Furthermore, fuel injection nozzles for pre-injection and main injection are known, in which a storage space opened at the end of a pre-injection stroke of the valve needle is formed between two guide sections of the valve needle arranged at an axial distance from one another in the bore in the nozzle housing that guides the valve needle (DE-B 1 751 080 ). With this arrangement, the swallowing capacity of the storage space, which is based solely on the compressibility of the fuel, is low and, moreover, the forces exerted by the fuel in the storage space on the valve needle cancel each other out, so that a fuel pressure jump does not occur at the transition to the main injection phase.

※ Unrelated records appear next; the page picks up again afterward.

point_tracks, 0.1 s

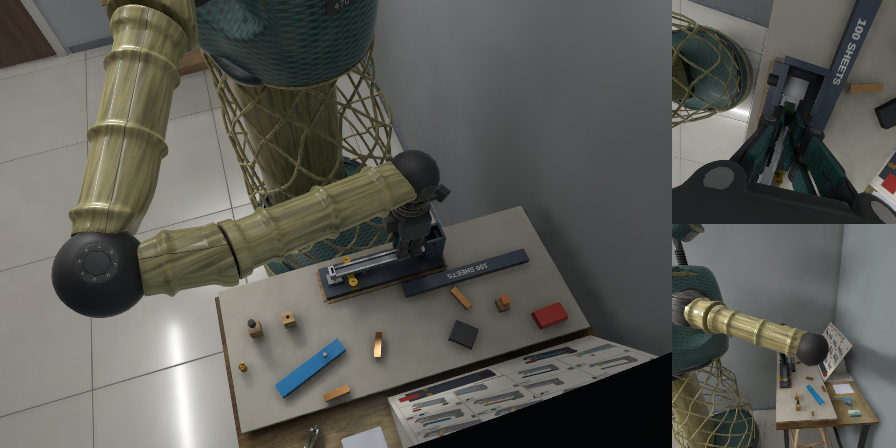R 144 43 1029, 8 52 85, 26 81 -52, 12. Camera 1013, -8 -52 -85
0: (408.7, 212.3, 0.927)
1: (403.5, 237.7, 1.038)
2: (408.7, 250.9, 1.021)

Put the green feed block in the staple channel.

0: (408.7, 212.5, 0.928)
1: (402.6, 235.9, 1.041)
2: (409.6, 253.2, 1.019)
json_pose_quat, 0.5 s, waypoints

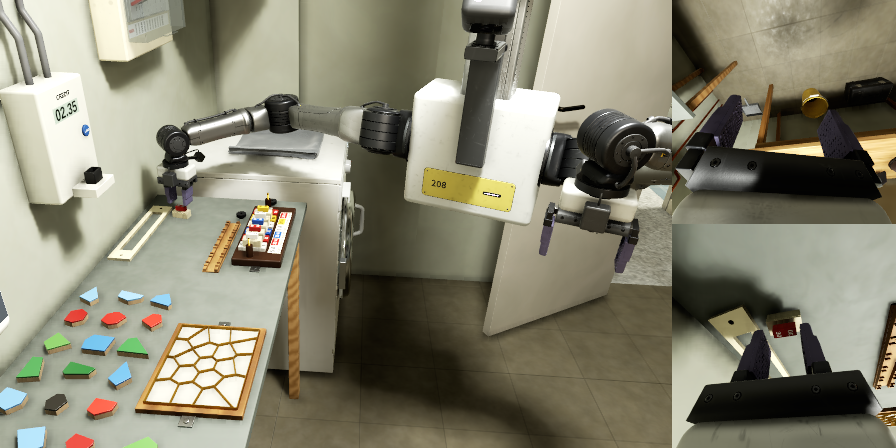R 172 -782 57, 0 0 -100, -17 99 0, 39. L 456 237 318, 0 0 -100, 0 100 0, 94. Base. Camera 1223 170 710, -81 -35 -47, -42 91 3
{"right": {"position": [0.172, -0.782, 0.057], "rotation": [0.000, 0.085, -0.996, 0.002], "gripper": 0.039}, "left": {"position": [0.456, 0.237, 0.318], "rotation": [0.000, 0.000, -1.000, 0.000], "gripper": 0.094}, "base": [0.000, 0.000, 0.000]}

In addition, fuel injection nozzles are known in which, for the initial throttling of the fuel throughput, a fuel storage space is arranged between the valve needle and closing spring and is continuously connected to the fuel supply line via a throttle (DE-A 2032484). The closing spring engages a piston member delimiting the storage space on one end face, which, in the closed position of the valve needle with an axial extension ensuring a minimum size of the storage space, rests on a piston member rigidly connected to the valve needle, which delimits the storage space on the other end face. At the beginning of an injection stroke, fuel flows into the storage space via the throttle and lifts both piston members apart, after which the closing spring force is transferred hydraulically to the valve needle via the fuel cushion in the storage space. This version requires careful coordination of the parts and, if necessary, speed-dependent control of the throttle if the desired effect is to occur in the entire working area of the machine.

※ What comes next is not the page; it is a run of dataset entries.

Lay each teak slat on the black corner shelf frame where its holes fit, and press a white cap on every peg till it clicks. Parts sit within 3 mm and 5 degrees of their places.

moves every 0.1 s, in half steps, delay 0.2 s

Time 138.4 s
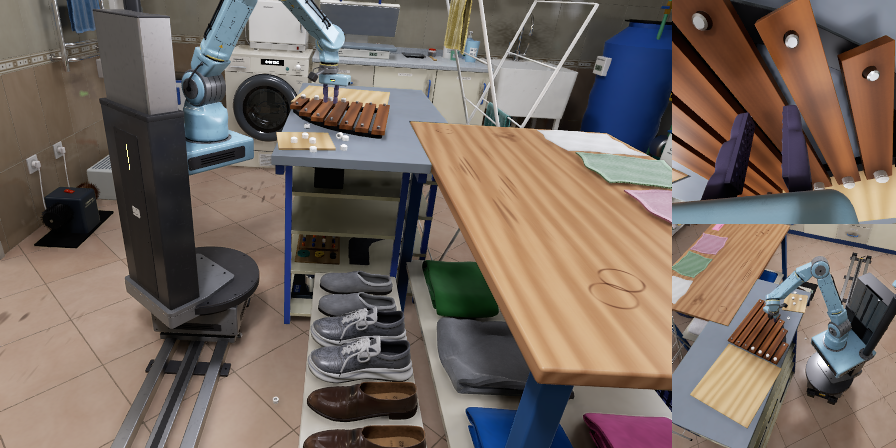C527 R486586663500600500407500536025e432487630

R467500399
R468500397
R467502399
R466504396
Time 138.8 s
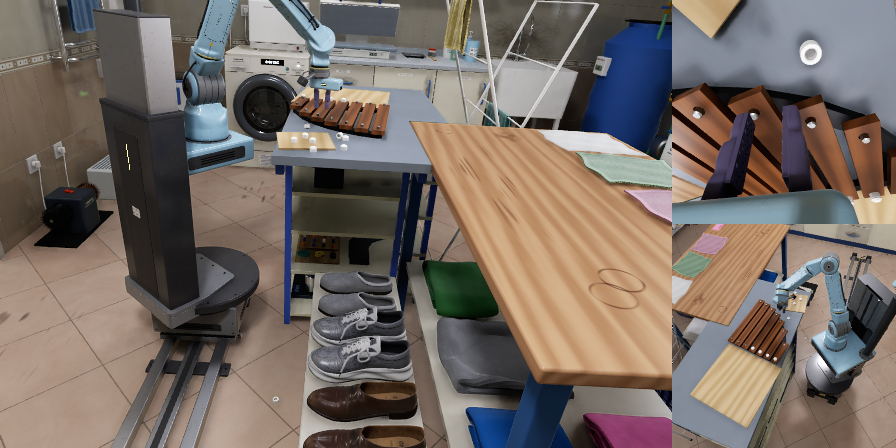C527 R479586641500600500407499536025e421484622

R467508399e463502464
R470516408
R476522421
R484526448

Furthermore, fuel injection nozzles with storage pistons acted upon by the fuel from the start of the injection (DE-A 2555019) are known, which are arranged coaxially to the valve needle or are displaceably mounted in the form of a sleeve on the valve needle and acted upon in the same direction as the fuel. The accumulator pistons act on the valve needle in the direction of opening and are intercepted at stops fixed to the housing after a preliminary stroke, after which the valve needle alone continues to move into the fully open position. In this arrangement, a fuel pressure jump occurs at the transition to the main injection phase, because the effective pressure area suddenly decreases after the piston of the accumulator is caught by the piston surfaces acted upon by the fuel. However, even in this version, the pressure increase-inhibiting swallowing effect of the accumulator pistons is present from the start of the injection process and is therefore not available for the formation of a clearly pronounced transition between the pre-injection and the main injection.

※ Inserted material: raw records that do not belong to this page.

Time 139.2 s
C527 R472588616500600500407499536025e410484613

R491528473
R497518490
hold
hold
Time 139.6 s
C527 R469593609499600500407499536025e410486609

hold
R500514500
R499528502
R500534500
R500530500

Advantages of the invention

The arrangements according to the invention with the characterizing features of claims 1 and 9 have the advantage, in contrast, that the main injection phase is initiated as a function of the stroke of the valve needle and that, in order to form a pronounced transition between the pre-injection and main injection phases, an accumulator which can be expanded against spring force is simultaneously activated as well the pressure area on the valve needle that is effective in the opening direction is also reduced.

The measures listed in the subclaims allow advantageous developments of the arrangement specified in claim 1.

A simple construction results if the storage piston is mounted in a cylinder bore of the nozzle housing so as to be displaceable coaxially with the valve needle and is pressed against the second pressure shoulder of the valve needle by its own return spring during the pre-injection phase.

The injection nozzle can have a nozzle body and a valve needle of a conventional design if the cylinder bore receiving the storage piston is formed in the nozzle holder and opens into the closing spring chamber, and the valve needle acts on the storage piston via a plunger, which extends into the cylinder bore and there the junction the cylinder bore in the closing spring chamber seals the piston shoulder.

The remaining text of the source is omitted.